If you have a Clock ticking for 10,000 years, what kinds of generational-scale questions and projects will it suggest? If a Clock can keep going for ten millennia, shouldn’t we make sure our civilization does as well? If the Clock keeps going after we are personally long dead, why not attempt other projects that require future generations to finish? The larger question is, as virologist Jonas Salk once asked, “Are we being good ancestors?”
Paglen: I talked to them quite a lot at the early stages of this project. They’re much more optimistic, even sentimental, about the future than I am.
Schmelzer: One difference with The Last Pictures and the 10,000 Year Clock is that people will actually be able to visit the clock. Only through the book and the lecture series can people interface with this notion of a satellite that’s literally launched into space. Is it for this moment, in that regard? Or do you hope that the ephemera around it exist for a long time to remind people, as well?
Paglen: The spacecraft will certainly be visible through a telescope for the rest of my life and yours, and that of anyone you know. But you’re absolutely right that the project is only really accessible through the book or through whatever media we produce around it. You can’t go to the graveyard orbit and look at the artifact mounted to EchoStar XVI, for example. But you’ll be able to go to museums and see what it is that we made.
Schmelzer: You coined the term “experimental geography.” Is this an expansion of that, how we imprint, not just on land but also on space?

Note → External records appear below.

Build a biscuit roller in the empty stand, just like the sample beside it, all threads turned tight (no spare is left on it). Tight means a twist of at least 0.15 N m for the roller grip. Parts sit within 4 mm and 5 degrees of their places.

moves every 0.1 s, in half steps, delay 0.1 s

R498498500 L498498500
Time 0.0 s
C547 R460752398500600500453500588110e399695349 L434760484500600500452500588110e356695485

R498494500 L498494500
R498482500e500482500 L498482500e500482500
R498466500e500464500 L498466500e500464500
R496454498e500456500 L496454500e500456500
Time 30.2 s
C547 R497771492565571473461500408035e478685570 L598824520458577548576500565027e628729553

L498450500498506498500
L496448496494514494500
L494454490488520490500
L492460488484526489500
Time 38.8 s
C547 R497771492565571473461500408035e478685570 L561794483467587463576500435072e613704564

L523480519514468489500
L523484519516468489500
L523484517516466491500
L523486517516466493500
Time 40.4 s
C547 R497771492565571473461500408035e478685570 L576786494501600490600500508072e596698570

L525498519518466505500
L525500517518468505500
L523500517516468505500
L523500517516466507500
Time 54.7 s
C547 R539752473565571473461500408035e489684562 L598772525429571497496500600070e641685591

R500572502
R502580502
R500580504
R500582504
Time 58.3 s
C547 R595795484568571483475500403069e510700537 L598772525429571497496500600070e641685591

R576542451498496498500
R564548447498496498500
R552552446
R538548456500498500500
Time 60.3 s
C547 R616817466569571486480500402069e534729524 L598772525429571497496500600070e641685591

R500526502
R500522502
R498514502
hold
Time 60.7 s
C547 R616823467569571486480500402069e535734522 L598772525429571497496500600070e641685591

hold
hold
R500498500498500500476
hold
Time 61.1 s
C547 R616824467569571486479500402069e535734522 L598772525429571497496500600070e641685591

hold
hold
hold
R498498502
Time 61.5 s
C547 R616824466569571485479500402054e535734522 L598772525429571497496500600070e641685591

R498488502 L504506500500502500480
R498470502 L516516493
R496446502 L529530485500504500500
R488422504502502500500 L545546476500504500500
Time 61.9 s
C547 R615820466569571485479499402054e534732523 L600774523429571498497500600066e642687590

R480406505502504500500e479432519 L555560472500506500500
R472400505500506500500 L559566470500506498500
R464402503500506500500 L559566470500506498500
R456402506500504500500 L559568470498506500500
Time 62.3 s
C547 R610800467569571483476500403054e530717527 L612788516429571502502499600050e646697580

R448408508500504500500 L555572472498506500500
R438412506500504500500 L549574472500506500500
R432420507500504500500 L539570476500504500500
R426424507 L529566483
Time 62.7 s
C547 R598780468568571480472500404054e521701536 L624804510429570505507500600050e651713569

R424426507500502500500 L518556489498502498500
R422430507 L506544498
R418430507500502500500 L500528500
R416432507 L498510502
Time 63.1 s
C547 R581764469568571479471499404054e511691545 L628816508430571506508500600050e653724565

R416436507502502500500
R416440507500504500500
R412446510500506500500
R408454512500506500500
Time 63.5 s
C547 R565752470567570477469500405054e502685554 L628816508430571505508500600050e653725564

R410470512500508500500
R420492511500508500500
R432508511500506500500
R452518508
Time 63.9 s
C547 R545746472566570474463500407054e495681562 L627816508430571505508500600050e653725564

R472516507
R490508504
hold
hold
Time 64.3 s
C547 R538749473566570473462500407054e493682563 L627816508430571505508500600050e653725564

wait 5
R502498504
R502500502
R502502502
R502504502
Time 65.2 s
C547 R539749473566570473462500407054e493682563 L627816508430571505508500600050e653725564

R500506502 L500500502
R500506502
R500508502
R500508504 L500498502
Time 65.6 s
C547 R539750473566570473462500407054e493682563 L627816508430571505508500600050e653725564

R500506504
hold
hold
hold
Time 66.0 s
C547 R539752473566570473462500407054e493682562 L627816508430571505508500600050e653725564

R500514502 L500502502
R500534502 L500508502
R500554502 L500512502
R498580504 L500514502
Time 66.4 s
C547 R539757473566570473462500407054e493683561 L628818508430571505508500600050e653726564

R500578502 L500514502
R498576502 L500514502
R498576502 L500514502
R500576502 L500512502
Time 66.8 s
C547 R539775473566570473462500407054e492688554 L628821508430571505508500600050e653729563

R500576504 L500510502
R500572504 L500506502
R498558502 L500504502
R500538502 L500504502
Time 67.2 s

Is there a term for it? Geospatial geography?
Paglen: Geography is primarily concerned with the surface of the Earth and the dialectical relations that are at the surface. But when you start to look at infrastructures, you realize that the Earth’s infrastructure goes up to about 24,000 miles in the case of geostationary spacecraft, which are very much a part of the Earth’s human environment. Just as there are politics around territory and sovereignty on Earth’s surface, there are similar politics and geographies of orbital space. However, those orbital geographies are, at the same time, very unearthly in the sense that the relationship between territory and politics is very different in space than it is on Earth.
I very much think of this project as not only an intervention into the space of Space, but also into the myths we tell ourselves about space and time.
Schmelzer: The paper you wrote with Joel Weisberg focuses on the map you etched on the disk that’ll be attached to the satellite and how it’s a map not of our location but rather the “epoch of origin”—our time. That notion of “now” is the key to the entire project.
Paglen: Yes, exactly. To sum the project up, it’s a silent film about struggling with the deeply contradictory aspects of this contemporary historical moment. To me, the spacecraft itself is a congealed metaphor for a moment when we’re killing ourselves and know exactly how we’re doing it, but going ahead with it all anyway. This vehicle will go in orbit, work for about 15 years, go up to a graveyard orbit, and remain there forever. So that spacecraft itself is something of a relic from a long-gone society. It’s a kind of memento mori, in that sense. But ultimately, the point is not to explain to some kind of space-faring squid four billion years from now what happened to the humans so much as to create a way for us to think about what we’re doing here and now.